Advanced Analysis in the digital environment has emerged as a key economic weapon in engineering projects. Those companies that adopt the new digital approach to engineering and design will have the competitive advantage when it comes to the delivery of high risk designs or new unproven process technology.

With access to digital advanced analysis tools now a genuinely proven tool for engineering and design throughout the industrial spectrum, the Managing Director of an innovative engineering consultant group says it is near-imperative to adapt advanced analysis to safeguard investments and maximise performance and return in many types of engineering projects include research and development.

“Simulation in the digital medium is a major competitive advantage as it offers the best scenario of testing enabling many types of outcomes and possibilities thus effectively safeguarding capital investment,” said Mr Frank Soto of SOTO Consulting Engineers.

“New projects can be verified at the advanced concept stage well before any physical prototypes have to be built and tested.
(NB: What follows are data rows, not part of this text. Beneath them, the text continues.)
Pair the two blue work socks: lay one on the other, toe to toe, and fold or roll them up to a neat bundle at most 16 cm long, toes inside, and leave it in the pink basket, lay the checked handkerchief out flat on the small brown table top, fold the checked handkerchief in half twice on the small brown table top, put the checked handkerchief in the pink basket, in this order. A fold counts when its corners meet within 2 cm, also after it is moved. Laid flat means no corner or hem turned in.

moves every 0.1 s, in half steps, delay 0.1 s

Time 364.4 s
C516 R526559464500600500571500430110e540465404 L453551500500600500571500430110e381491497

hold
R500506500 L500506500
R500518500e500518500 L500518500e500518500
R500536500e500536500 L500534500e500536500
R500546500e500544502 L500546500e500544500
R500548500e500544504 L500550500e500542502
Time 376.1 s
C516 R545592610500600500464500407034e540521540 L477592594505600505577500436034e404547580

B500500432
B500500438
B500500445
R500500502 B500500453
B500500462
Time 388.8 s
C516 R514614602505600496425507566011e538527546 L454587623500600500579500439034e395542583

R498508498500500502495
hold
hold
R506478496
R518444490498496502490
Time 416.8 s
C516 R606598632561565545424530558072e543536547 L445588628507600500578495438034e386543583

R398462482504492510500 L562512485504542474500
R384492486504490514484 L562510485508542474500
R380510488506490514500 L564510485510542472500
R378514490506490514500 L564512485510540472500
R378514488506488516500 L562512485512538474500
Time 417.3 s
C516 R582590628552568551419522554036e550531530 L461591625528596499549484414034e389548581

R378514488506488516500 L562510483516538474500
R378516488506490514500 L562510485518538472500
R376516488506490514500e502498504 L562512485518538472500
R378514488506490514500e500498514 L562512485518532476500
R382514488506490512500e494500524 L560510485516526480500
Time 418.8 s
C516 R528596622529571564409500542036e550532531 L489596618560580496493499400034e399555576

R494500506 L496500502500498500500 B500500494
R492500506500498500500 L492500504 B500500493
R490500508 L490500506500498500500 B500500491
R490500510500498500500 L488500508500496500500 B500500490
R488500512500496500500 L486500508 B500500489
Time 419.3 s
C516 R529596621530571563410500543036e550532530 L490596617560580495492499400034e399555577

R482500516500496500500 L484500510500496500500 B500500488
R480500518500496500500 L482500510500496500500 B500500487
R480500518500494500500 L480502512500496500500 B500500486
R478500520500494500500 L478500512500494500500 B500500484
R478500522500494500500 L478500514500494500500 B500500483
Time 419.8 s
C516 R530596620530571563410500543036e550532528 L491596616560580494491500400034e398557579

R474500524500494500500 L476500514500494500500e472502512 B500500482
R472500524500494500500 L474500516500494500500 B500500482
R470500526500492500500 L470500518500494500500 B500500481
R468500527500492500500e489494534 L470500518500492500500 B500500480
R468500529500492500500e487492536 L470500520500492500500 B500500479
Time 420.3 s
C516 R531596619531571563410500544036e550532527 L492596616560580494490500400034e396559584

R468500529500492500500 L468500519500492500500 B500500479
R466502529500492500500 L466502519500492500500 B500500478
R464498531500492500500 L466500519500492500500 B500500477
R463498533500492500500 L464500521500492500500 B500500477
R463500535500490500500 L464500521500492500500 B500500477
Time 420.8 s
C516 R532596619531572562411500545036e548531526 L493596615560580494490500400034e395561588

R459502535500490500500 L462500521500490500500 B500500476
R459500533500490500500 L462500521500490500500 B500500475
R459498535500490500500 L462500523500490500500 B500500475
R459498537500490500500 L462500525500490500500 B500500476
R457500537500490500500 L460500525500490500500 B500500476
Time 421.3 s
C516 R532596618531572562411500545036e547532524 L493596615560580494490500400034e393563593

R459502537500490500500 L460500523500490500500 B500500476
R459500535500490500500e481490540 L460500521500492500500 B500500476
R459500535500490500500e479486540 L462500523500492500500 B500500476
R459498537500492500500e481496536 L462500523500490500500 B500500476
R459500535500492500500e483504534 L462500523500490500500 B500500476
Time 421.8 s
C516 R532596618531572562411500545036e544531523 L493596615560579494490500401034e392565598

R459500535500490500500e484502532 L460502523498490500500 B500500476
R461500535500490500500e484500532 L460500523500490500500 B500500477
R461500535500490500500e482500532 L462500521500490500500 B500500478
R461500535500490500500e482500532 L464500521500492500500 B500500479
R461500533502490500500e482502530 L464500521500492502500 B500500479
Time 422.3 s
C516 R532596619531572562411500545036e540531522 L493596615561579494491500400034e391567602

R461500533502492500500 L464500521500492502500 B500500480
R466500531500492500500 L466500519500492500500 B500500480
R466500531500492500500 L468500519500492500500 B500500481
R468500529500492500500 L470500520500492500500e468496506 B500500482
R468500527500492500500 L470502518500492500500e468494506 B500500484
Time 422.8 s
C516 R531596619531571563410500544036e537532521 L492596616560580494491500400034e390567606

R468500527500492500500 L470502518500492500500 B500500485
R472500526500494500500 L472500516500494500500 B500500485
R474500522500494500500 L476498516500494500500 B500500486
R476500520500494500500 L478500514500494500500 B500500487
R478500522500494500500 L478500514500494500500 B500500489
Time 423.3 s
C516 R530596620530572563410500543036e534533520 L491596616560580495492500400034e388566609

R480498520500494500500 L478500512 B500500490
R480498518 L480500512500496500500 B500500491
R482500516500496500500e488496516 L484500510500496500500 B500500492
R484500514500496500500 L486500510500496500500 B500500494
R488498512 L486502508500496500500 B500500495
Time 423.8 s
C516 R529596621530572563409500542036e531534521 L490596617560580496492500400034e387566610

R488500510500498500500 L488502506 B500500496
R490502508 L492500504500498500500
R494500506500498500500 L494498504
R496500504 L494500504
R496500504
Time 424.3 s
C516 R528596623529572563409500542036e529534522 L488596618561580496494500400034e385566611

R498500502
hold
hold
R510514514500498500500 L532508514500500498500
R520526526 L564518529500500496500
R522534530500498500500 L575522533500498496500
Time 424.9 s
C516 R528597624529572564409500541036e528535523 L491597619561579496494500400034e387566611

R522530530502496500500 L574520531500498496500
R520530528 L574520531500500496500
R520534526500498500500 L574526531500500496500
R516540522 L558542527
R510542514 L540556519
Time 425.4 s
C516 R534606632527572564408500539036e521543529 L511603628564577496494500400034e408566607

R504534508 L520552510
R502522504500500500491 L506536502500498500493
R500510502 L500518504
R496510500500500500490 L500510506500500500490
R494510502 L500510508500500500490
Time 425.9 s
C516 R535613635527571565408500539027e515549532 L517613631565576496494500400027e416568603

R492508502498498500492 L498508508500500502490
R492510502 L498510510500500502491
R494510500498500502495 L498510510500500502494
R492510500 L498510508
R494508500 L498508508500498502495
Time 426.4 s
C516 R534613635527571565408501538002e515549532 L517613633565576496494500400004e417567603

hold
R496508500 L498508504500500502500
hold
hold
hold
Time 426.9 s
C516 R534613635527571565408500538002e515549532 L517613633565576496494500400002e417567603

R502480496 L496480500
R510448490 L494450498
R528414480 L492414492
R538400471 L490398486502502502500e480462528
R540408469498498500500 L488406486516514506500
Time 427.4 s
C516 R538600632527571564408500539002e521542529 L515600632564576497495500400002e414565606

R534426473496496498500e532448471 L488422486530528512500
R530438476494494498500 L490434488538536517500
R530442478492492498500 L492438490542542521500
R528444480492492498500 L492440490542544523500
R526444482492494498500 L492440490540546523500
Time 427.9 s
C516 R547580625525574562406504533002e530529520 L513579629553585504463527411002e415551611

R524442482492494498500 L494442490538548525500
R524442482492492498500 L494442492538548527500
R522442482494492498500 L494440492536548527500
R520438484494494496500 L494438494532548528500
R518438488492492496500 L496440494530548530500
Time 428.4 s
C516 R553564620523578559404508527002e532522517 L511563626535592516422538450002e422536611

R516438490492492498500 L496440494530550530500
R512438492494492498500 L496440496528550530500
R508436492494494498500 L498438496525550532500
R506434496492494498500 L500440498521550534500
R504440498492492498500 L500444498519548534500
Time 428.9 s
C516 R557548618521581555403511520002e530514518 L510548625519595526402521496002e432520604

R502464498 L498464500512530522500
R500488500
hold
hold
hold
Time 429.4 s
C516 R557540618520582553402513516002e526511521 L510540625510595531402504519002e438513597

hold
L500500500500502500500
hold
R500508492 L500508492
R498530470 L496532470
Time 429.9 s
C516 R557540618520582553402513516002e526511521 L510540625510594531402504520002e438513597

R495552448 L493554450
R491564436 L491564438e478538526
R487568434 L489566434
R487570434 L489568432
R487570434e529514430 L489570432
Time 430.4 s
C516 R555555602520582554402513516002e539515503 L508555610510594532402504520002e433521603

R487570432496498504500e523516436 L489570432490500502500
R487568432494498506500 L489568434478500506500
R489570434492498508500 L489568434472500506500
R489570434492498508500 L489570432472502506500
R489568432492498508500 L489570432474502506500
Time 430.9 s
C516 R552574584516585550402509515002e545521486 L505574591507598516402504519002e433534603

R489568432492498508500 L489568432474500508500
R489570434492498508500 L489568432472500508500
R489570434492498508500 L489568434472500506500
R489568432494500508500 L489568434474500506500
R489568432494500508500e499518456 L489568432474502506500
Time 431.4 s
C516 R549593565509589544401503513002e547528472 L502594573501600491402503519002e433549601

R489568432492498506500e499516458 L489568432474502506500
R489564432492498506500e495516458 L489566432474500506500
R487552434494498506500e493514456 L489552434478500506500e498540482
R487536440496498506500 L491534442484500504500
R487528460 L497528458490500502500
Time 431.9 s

The digital simulation approach provides testing to a greater degree of accuracy, penetrating to various levels of performance boundaries and tolerances.

“Whether it is related to structural strength, temperature tolerance, durability, speed and efficiency or many other parameters, it can be done quickly and at minimum expense.

“Advanced analysis is most suitable for that common challenge when firms look to upscale a project or technology and seek to know how it would work in the proposed format. It is also highly recommended when developing new process technology or research & development”.

“For management, this analytical simulation provides to them a ‘virtual guarantee and quantitative risk assessment tool’”.

Aspects of advanced analysis are wide ranging and can include assessments for various performance characteristics including fatigue, brittleness and fracture, creep assessments and component design assessments. The ability to simulate process technology where materials, gasses and equipment can be tested and yield results and data that can result in new break-throughs is what makes it truly valuable investment.

Computational Analysis Engineering (CAE) is integral to advanced analysis within SOTO and typically includes non-linear analysis, specialist material models, dynamic analysis, fracture mechanics and fatigue with user-subroutine driven creep assessments.

Another capability unique to SOTO is coupling more than a single type of analytical tool to another. For example the coupling of Computation Fluid dynamics (CFD) with Discrete Element Modelling (DEM) thus providing a more accurate simulation of the real world problem being analysed or engineered.

“Advanced analysis is a key market differentiator for our company because we can simulate an entire process in a virtual environment and reduce the construction and project risk through this method of engineering,” said Mr Soto.

“Therefore, our client receives reduced design risk and in the long term, the project risk is reduced. SOTO can apply the technique to most industries and process technology and our team are very experienced.

“The key is to get a clear understanding of the inputs you require to complete a simulation of a real world problem; for instance, to analyse a proposed calciner plant we worked closely with the refractory specialists to analyse how their thermal ceramic material is fixed to the shell and how that whole plant would function throughout a range of operating cycles including peak periods and use it as a predictive tool so the plant owners will know when to undertake the required maintenance intervals, saving millions of dollars in unscheduled and unnecessary maintenance”.

“SOTO has been able to simulate how the thermal ceramics perform in the virtual environment and provide ‘virtual guarantees’.

SOTO has a highly experienced team of computational analysis engineers with extensive knowledge and background in application of numerical simulation techniques for solving real world engineering problems negating risk and unnecessary expenditure associated with a range of process technologies.